Fasilitas di banyak tempat wisata di Garut juga kerap mengecewakan. Toilet umum yang tidak terawat, area parkir sempit, tempat sampah yang kurang, hingga minimnya papan informasi membuat pengalaman wisata menjadi kurang nyaman. Dalam konteks pariwisata berkelanjutan, fasilitas bukan sekadar pelengkap, melainkan bagian integral dari citra destinasi. Buruknya kualitas fasilitas akan menciptakan kesan negatif yang bertahan lama di ingatan pengunjung.

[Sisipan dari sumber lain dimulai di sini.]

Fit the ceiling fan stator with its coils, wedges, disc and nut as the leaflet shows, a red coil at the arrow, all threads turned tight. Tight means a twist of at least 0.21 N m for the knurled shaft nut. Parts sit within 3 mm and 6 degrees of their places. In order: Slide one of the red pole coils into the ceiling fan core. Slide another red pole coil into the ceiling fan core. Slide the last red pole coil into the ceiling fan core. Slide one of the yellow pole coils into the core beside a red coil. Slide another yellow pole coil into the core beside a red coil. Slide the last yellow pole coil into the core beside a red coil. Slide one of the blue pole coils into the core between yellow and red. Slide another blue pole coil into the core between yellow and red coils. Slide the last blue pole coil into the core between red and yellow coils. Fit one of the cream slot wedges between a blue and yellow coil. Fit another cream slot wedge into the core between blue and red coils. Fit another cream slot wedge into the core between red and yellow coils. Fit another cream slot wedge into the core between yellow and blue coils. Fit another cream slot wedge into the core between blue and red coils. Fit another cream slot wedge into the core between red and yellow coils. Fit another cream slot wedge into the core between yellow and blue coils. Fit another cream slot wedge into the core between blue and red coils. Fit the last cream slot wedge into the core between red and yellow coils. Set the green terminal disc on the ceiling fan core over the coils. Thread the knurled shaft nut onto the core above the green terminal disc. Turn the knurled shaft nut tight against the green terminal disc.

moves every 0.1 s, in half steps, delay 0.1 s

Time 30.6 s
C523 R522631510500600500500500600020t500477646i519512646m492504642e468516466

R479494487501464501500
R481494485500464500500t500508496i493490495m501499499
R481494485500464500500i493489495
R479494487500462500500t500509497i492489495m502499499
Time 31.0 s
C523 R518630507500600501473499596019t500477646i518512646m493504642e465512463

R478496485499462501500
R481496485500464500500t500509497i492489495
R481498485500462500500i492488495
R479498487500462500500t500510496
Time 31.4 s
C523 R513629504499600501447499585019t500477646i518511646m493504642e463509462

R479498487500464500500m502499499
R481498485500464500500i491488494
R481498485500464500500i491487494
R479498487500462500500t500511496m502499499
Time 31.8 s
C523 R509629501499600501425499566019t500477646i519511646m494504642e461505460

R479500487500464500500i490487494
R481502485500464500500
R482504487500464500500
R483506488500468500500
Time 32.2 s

Persoalan lain yang tak kalah merusak citra adalah maraknya praktik pungutan liar di sejumlah objek wisata. Mulai dari parkir liar dengan tarif seenaknya hingga “biaya tambahan” yang tidak resmi, fenomena ini menimbulkan rasa tidak aman dan ketidaknyamanan bagi wisatawan. Keberadaan pungli bukan hanya masalah etika, tetapi juga mencerminkan lemahnya pengawasan dan tata kelola di tingkat lapangan. Dalam jangka panjang, hal ini dapat menggerus kepercayaan wisatawan dan memicu turunnya jumlah kunjungan.
Lebih jauh, pengelolaan wisata di Garut sering kali tidak memiliki konsep keberlanjutan. Banyak destinasi dibuka secara mendadak tanpa perencanaan matang, dibiarkan berkembang tanpa standar pengelolaan lingkungan, lalu perlahan kehilangan pesonanya akibat kerusakan alam dan fasilitas yang tak pernah diperbarui. Wisata berbasis alam memerlukan keseimbangan antara eksploitasi ekonomi dan pelestarian lingkungan. Tanpa regulasi yang jelas, Garut berisiko kehilangan daya tarik utama yang selama ini menjadi modal utamanya.
Potret ini menunjukkan bahwa masalah pariwisata Garut bukan sekadar soal kurangnya dana, tetapi juga lemahnya visi, koordinasi, dan kemauan politik. Pengelolaan yang terintegrasi membutuhkan sinergi antara pemerintah daerah, pelaku usaha, masyarakat lokal, dan komunitas pecinta lingkungan. Tanpa perubahan mendasar dalam perencanaan dan implementasi kebijakan, Garut akan terus berada di persimpangan: memiliki keindahan alam yang memikat dunia, tetapi gagal mengubahnya menjadi kekuatan ekonomi yang berkelanjutan.
Jika dibiarkan, carut-marut ini akan menjadi cerita berulang—destinasi yang viral sesaat, ramai sebentar, lalu perlahan ditinggalkan karena kekecewaan. Garut memiliki segala syarat untuk menjadi salah satu pusat pariwisata unggulan di Indonesia, namun semua itu hanya akan menjadi mimpi jika pengelolaannya tetap berjalan seperti sekarang: tanpa arah yang jelas, tanpa sentuhan profesionalisme, dan tanpa komitmen untuk menjaga pesona alamnya untuk generasi mendatang.